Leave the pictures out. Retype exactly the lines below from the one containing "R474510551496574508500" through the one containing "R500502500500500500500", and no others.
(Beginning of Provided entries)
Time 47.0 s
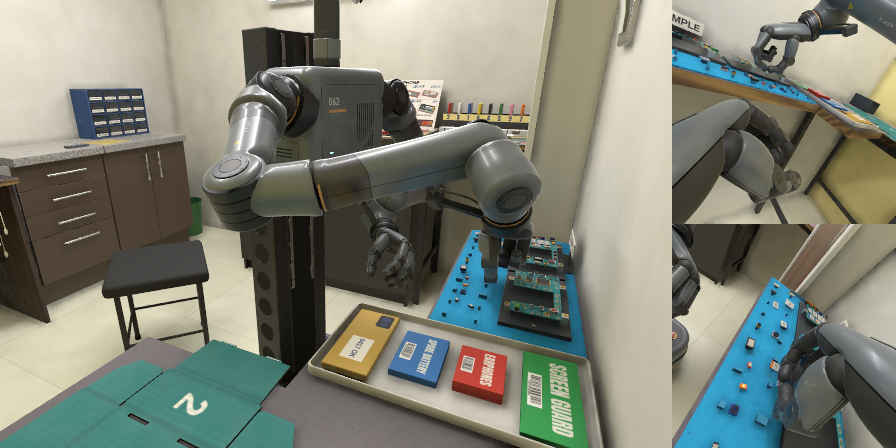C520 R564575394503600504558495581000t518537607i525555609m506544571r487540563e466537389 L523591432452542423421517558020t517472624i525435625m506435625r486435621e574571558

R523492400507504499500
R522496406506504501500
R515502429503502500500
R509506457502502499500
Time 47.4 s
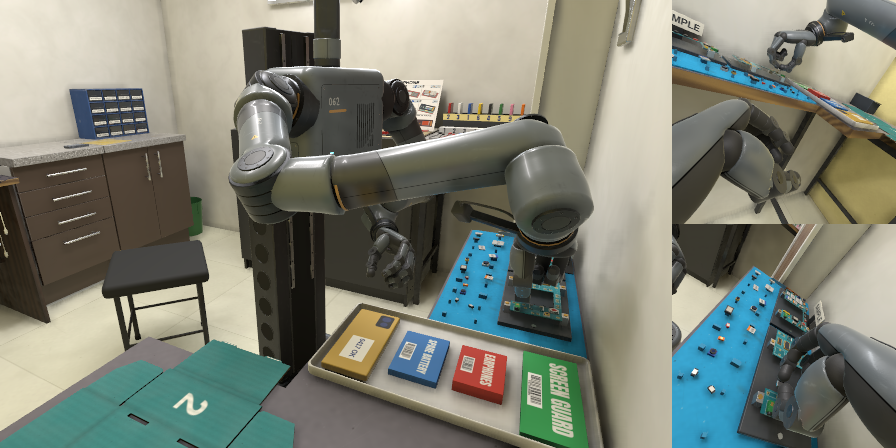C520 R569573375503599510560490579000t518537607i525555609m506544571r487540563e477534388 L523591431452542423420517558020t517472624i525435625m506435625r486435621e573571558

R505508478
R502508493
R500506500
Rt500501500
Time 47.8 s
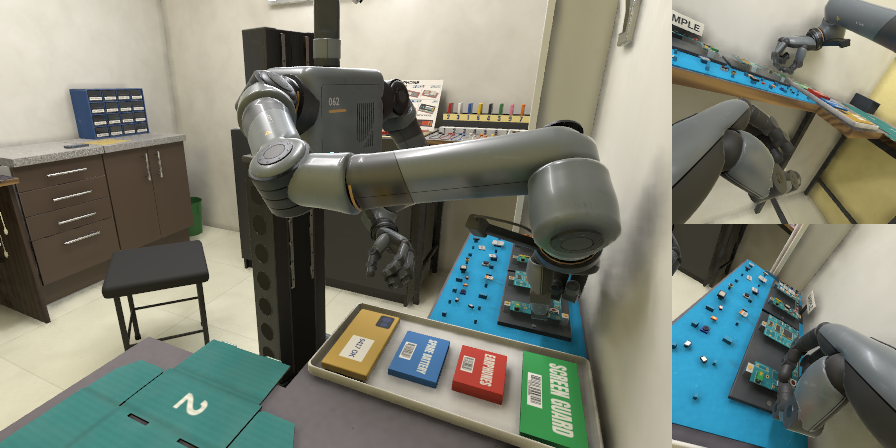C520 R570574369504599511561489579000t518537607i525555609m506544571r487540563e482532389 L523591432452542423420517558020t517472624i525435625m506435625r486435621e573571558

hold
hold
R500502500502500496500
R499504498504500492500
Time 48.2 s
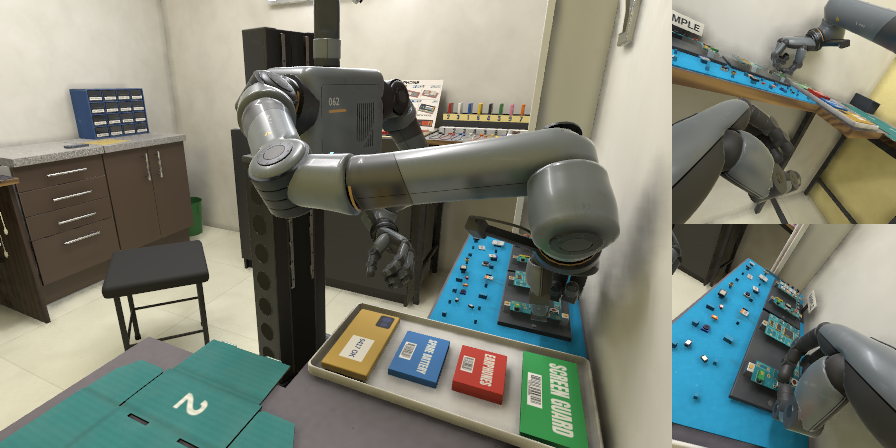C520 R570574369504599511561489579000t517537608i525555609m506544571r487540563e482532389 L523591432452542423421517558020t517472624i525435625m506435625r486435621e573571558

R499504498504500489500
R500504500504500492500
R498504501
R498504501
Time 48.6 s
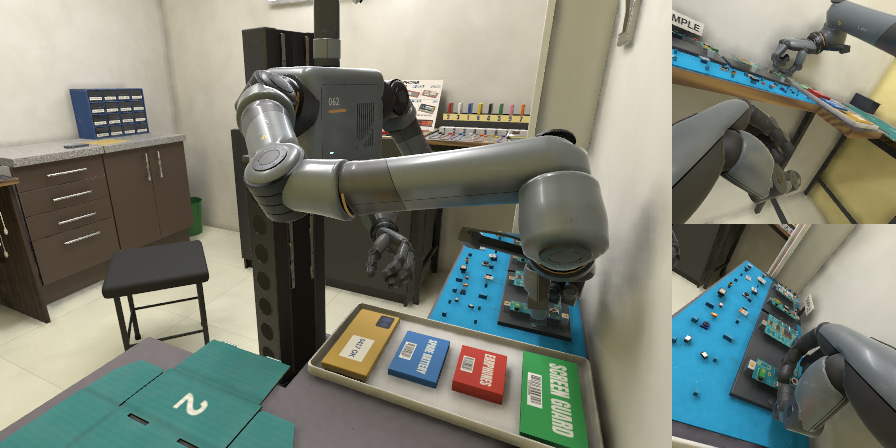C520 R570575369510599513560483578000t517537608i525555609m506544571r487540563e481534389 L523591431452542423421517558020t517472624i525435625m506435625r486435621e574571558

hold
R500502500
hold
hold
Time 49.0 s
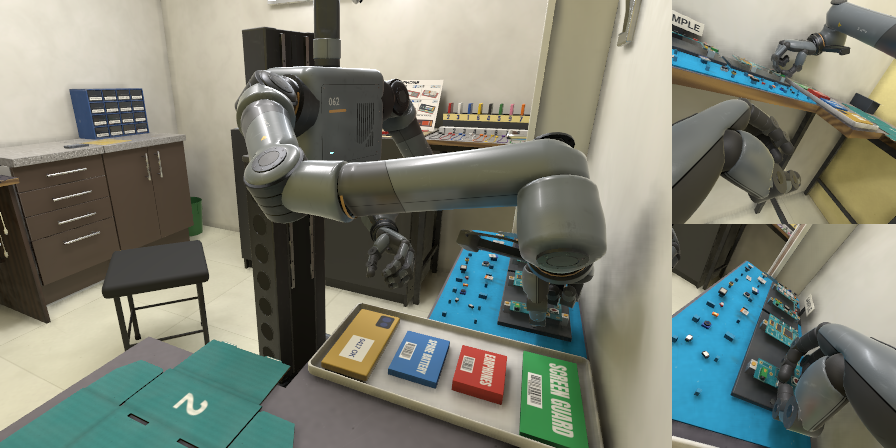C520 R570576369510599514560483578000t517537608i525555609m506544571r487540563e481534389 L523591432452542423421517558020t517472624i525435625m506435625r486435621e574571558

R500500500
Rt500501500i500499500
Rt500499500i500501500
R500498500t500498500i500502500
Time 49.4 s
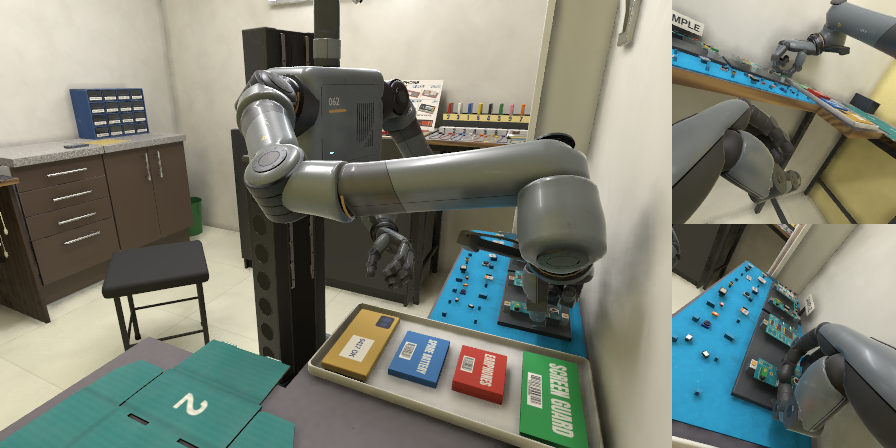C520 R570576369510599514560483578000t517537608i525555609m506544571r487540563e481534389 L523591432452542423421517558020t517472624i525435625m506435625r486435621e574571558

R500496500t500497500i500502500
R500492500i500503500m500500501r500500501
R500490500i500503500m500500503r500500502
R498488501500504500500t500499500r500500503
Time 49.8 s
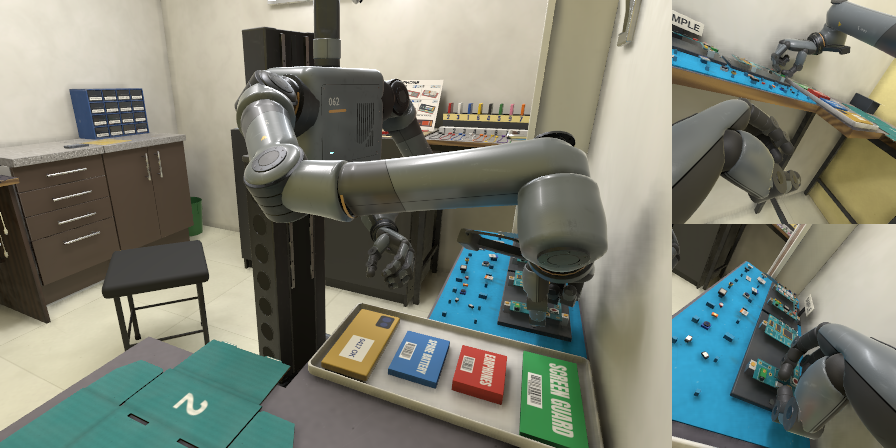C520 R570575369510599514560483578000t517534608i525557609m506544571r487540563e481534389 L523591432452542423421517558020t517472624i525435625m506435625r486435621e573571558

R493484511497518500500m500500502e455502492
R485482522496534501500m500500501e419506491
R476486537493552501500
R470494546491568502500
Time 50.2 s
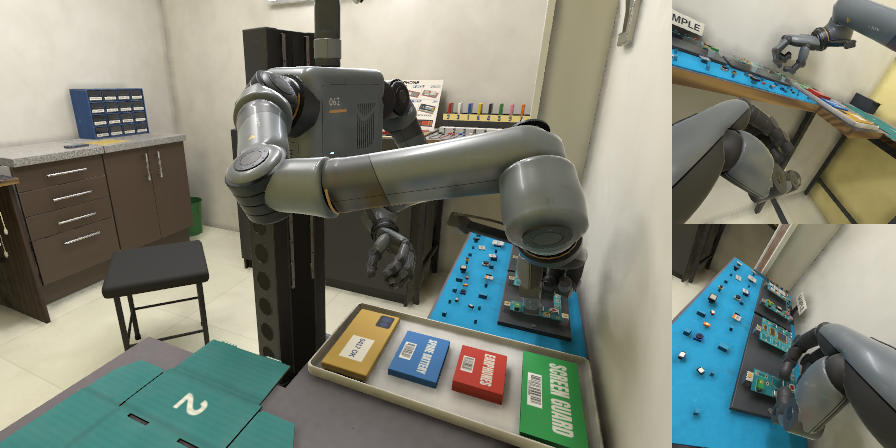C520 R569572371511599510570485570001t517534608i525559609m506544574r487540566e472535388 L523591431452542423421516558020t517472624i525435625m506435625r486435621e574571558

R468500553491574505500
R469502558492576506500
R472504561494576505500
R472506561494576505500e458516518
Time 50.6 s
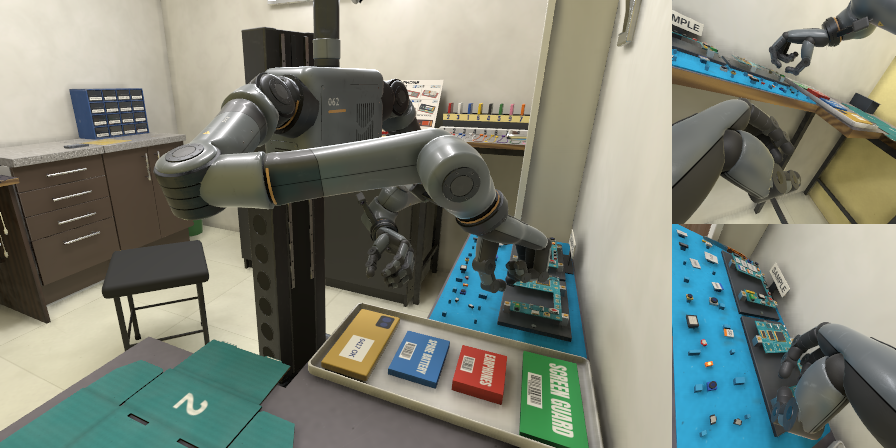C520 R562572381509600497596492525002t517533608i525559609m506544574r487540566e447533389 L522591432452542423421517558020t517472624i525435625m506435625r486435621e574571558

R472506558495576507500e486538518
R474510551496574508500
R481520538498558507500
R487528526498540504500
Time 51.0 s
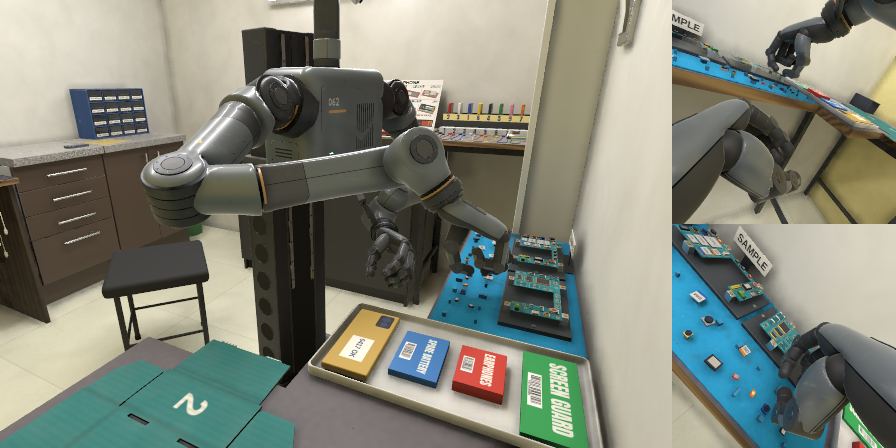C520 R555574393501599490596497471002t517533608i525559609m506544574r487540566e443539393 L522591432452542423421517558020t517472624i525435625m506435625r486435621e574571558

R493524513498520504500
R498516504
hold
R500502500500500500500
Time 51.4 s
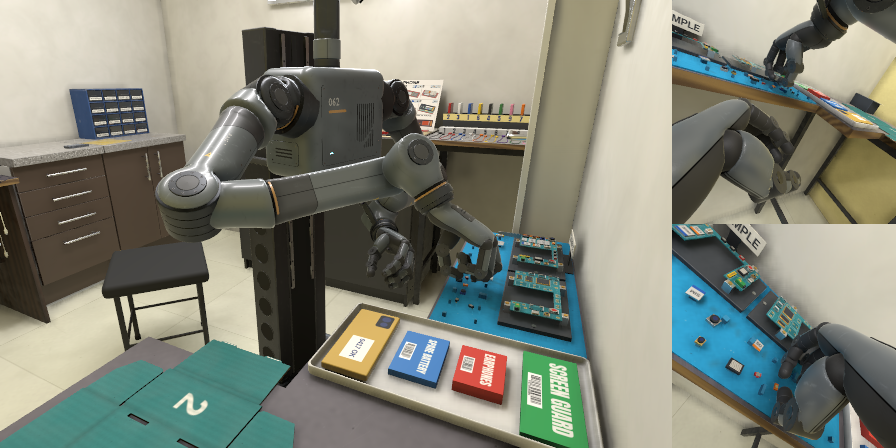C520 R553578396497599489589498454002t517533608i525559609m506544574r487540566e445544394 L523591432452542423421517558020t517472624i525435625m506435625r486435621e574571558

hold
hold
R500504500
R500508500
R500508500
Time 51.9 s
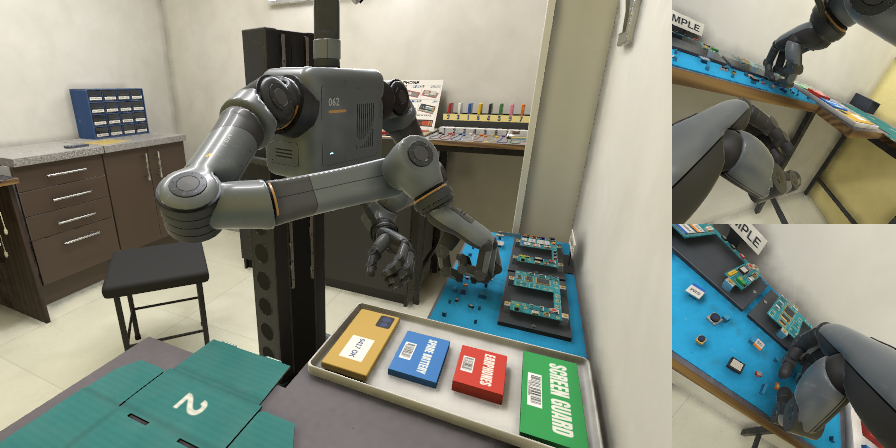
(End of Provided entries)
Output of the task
R474510551496574508500
R481520538498558507500
R487528526498540504500
Time 51.0 s
C520 R555574393501599490596497471002t517533608i525559609m506544574r487540566e443539393 L522591432452542423421517558020t517472624i525435625m506435625r486435621e574571558

R493524513498520504500
R498516504
hold
R500502500500500500500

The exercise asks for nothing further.